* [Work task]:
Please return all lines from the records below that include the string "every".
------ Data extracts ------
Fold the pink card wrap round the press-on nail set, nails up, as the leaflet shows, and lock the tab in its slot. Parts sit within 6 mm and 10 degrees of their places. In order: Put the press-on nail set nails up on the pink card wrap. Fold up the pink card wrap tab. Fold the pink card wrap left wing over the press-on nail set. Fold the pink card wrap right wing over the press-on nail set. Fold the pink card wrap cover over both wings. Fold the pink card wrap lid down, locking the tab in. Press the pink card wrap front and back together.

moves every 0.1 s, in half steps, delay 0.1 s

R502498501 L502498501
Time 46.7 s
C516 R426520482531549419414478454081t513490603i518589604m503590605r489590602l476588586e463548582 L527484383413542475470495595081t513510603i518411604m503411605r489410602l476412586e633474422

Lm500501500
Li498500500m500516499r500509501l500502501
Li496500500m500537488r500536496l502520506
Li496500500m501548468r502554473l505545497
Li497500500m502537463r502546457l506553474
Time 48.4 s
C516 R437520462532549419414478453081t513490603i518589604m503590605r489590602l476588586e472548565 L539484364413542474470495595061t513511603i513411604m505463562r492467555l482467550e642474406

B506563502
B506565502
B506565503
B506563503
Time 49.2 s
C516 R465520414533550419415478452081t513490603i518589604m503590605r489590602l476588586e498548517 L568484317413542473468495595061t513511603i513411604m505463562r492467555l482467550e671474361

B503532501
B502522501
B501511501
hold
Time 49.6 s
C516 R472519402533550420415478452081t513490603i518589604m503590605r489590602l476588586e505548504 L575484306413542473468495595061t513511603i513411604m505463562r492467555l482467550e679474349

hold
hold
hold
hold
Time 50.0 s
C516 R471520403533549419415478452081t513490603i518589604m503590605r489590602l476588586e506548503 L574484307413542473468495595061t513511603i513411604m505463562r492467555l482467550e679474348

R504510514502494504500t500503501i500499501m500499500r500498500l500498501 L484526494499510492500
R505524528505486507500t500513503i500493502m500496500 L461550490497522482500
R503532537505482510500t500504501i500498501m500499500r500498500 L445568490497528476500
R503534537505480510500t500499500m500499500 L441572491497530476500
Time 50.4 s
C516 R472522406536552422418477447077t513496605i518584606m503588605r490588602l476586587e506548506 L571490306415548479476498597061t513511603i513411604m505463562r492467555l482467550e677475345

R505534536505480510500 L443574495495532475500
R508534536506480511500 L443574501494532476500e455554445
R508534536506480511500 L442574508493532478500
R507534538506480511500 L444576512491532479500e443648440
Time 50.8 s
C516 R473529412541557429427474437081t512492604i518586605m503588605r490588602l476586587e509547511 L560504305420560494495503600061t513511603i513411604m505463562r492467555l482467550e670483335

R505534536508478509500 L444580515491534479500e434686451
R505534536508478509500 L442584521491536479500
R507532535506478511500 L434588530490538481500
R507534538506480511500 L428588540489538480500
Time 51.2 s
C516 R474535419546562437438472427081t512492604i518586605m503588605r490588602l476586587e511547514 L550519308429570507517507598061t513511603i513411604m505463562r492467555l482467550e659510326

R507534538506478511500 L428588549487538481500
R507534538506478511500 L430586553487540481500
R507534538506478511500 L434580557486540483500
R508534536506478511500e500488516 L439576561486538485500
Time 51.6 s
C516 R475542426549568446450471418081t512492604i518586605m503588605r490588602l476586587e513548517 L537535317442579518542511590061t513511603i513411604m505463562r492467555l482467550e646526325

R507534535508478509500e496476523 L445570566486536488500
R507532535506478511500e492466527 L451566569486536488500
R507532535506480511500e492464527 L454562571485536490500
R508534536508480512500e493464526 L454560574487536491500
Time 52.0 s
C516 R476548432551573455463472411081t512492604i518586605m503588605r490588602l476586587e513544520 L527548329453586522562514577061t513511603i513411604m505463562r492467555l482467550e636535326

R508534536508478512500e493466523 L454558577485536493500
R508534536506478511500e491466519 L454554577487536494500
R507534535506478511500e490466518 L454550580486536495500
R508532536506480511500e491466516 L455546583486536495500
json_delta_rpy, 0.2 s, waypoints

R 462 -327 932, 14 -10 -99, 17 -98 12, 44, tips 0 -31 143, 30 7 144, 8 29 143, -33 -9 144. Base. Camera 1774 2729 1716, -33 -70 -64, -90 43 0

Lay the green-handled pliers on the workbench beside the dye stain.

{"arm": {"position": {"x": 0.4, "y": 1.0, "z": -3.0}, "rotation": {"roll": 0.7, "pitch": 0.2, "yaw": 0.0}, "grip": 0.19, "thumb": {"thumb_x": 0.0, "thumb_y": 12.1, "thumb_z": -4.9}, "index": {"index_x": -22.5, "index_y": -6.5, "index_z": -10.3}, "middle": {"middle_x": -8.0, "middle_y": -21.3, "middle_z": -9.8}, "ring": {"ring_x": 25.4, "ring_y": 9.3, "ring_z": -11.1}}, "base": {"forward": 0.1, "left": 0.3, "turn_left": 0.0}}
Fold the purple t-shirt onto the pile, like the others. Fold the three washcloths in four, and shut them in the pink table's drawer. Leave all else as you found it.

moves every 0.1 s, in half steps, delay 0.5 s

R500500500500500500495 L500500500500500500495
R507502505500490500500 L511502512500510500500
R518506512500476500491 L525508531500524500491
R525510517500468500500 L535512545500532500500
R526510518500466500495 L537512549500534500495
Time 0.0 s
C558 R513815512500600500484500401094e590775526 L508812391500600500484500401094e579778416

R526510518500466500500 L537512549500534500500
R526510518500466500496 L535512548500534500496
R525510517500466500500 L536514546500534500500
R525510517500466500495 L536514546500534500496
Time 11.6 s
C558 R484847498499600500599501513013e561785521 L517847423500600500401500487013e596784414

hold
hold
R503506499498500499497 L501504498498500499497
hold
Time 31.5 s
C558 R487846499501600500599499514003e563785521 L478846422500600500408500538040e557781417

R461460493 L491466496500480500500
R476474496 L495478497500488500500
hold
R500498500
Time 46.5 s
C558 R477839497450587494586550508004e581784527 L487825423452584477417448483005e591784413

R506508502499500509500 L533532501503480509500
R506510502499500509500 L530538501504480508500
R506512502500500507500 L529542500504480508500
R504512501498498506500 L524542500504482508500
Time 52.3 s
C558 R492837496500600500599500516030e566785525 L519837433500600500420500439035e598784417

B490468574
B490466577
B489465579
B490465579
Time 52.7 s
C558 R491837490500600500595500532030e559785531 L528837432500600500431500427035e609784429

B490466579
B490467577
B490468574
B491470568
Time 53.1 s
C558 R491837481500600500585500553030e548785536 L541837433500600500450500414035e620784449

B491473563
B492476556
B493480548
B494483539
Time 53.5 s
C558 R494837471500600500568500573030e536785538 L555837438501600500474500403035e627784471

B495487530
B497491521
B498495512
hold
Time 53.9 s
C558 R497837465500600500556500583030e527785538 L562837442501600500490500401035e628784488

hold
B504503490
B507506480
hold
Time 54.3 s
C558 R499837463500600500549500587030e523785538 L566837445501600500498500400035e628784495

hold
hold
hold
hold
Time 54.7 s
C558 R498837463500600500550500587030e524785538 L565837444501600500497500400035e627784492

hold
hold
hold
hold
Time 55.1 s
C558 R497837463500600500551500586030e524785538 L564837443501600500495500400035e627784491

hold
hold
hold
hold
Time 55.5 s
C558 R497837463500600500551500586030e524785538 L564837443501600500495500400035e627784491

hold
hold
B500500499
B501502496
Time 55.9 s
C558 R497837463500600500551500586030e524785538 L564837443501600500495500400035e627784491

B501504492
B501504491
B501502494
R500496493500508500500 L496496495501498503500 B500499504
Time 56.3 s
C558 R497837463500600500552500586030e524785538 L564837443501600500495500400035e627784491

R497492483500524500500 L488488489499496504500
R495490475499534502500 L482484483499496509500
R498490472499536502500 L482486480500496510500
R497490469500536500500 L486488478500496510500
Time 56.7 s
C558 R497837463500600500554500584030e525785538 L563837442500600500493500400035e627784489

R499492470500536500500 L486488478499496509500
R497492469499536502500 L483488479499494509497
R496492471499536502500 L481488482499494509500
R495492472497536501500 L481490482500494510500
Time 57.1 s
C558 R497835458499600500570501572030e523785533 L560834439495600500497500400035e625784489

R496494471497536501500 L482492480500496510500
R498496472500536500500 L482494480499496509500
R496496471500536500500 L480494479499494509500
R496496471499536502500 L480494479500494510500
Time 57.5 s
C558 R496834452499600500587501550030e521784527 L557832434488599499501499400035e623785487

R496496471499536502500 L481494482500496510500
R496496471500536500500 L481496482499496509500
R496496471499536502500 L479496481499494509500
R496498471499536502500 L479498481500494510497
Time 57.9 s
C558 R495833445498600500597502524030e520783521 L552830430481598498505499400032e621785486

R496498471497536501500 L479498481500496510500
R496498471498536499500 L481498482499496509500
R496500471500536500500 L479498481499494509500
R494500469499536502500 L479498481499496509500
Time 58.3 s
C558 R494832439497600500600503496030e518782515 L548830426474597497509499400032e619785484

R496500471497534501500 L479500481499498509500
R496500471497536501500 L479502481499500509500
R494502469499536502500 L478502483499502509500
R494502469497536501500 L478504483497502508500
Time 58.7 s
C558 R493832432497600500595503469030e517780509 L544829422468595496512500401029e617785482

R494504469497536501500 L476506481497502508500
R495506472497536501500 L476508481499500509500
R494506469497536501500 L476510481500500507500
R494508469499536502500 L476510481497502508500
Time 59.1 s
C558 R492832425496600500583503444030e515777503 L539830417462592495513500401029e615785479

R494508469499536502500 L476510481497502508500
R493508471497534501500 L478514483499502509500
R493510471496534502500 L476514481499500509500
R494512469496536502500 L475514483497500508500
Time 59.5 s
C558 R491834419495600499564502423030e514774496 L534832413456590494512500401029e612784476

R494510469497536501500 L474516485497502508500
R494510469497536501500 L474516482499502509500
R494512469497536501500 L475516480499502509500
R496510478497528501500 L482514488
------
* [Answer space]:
moves every 0.1 s, in half steps, delay 0.1 s
moves every 0.1 s, in half steps, delay 0.5 s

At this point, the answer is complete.